Started in 1958, the KWV Collection features post-war paintings rooted in the Cape region, its landscapes, people and industries. Formerly displayed at the Laborie Manor and KWV Sensorium in the La Concorde head office, both in Paarl, the consignment to Strauss & Co includes The Origin of Wine/The Epic of Gilgamesh (estimate R800 000 – 1.2 million), an elaborate panel piece commissioned by KWV from Cecil Skotnes. The work narrates the history of wine and its arrival in South Africa and marked a pivotal moment in the artist’s later career. The collection also includes two Skotnes table settings, notably Still life with Bottles (estimate R400 000 – 600 000) and Wyn wat die Meuse-hart Verheug (estimate R60 000 – 80 000)

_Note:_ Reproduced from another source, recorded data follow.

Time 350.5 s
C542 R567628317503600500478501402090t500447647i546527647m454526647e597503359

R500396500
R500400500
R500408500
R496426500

Other highlights from the KWV Collection are Erik Laubscher’s late landscape Winter Vines, Kloovenberg (estimate R400 000 – 600 000) and Maggie Laubser’s Still Life with Dahlias and Grapes (estimate R250 000 – 350 000). Collectors of Cape landscapes are directed to works by Marjorie Wallace and Gregoire Boonzaier, in particular the latter painter’s Edge of the Forest, Kenilworth (estimate R150 000 – 2000 000) and After the Rain, Kenilworth (estimate R 250 000 – 350 000). The KWV Collection also includes figure studies and portraits by François Krige, Christo Coetzee and Maurice van Essche.

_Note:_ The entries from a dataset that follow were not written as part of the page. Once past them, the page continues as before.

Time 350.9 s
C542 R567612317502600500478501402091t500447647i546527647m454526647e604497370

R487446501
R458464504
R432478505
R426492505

Left: (Detail) Banksy, Happy Choppers, 2003, colour screenprint image size: 67 by 48cm, R 900 000 - 1 200 000. Oppsite Page: Mr Brainwash, Madonna, silkscreen and spraypaint on canvas 120,5 by 120,5cm.
Thomas Bowler, Port Elizabeth circa 1861, oil on canvas laid down on board 40 by 63cm, R 150 000 - 200 000
Oil paintings by Thomas Bowler are exceedingly rare with only twelve examples known to be in existence. Strauss & Co is delighted to offer two Bowler oils consigned by Metropolitan Life: the undated maritime scene Arrival of the East Indiaman, St. Lawrence in Table Bay, Cape of Good Hope (estimate R100 000 – 150 000) and a bay scene of Port Elizabeth made circa 1861 (estimate R150 000 – 200 000). Both works have excellent provenance and exhibition histories.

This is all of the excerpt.